Egg prices plummeted by 12.7%, although they remain up 49.3% compared to the same time last year.
While the April CPI data seemed relatively stable, the ongoing Trump tariffs introduce uncertainty into the inflation landscape, particularly as negotiations progress through the summer.
During his highly anticipated “liberation day” address, Trump introduced 10% tariffs on all U.S. imports and indicated plans for additional “reciprocal” tariffs against trading partners. However, he has recently softened his stance, notably postponing the aggressive tariffs against China by 90 days to facilitate further discussions.
Market expectations suggest that this pivot may decrease the likelihood of interest rate cuts occurring this year. Initial speculations indicated the Federal Reserve might begin easing in June, with expectations of at least three cuts throughout the year.
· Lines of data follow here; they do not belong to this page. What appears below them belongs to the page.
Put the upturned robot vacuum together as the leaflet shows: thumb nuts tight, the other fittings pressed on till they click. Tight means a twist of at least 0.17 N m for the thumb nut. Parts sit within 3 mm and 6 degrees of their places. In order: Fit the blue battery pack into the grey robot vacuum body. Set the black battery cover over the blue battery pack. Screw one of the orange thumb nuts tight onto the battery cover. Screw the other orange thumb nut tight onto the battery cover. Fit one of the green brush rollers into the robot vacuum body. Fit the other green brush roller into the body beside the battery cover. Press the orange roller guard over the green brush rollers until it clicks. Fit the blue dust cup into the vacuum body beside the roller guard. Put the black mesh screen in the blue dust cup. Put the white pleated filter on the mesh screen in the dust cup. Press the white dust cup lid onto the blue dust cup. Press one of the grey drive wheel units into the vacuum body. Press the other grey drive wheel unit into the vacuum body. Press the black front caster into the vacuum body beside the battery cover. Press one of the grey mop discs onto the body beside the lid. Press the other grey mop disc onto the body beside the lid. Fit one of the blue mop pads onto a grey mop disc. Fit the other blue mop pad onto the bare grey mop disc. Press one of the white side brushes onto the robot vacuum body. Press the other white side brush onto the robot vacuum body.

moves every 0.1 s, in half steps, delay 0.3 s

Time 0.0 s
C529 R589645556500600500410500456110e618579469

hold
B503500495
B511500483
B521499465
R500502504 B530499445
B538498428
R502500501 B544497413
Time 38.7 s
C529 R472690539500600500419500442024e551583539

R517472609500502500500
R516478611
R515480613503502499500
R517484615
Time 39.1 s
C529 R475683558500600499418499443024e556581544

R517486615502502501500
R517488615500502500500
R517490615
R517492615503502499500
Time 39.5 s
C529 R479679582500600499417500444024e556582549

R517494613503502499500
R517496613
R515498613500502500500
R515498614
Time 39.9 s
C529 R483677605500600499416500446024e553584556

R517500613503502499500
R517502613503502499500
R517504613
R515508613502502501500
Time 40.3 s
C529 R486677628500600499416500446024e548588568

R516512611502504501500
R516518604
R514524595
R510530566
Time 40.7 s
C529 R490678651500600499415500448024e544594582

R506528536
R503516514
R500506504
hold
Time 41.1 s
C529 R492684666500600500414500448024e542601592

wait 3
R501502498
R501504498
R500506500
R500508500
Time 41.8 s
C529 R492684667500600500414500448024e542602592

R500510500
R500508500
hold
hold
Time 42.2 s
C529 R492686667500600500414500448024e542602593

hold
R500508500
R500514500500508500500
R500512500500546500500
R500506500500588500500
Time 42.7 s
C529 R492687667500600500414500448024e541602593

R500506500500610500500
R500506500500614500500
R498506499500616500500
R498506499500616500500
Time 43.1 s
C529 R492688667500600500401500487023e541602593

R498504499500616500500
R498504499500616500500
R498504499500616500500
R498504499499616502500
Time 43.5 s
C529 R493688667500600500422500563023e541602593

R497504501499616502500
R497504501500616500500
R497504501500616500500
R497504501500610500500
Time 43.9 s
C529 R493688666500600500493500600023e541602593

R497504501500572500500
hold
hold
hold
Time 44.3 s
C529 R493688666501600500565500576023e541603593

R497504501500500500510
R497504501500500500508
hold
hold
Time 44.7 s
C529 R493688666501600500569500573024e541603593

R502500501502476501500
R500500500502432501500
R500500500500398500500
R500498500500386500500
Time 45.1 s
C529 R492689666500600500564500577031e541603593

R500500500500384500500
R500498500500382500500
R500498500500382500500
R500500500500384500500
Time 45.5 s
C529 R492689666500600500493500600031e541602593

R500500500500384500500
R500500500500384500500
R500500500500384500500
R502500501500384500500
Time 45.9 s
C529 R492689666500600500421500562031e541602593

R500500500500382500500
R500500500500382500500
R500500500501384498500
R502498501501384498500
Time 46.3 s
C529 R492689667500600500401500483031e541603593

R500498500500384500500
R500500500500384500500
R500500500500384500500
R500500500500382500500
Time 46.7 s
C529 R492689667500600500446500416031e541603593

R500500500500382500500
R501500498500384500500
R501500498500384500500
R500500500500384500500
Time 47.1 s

Following the latest developments regarding China, market analysts have shifted their projections, now forecasting the first rate cut could be pushed to September with only two reductions anticipated for the year. The Fed appears to be feeling less pressure to support an economy that has seen inflation remain above its 2% target for over four years.
While the Federal Reserve relies on the Commerce Department’s inflation index for decision-making, the CPI remains a component of that measure. The BLS is scheduled to release the April producer price index on Thursday, which is regarded as a more predictive measure of inflation.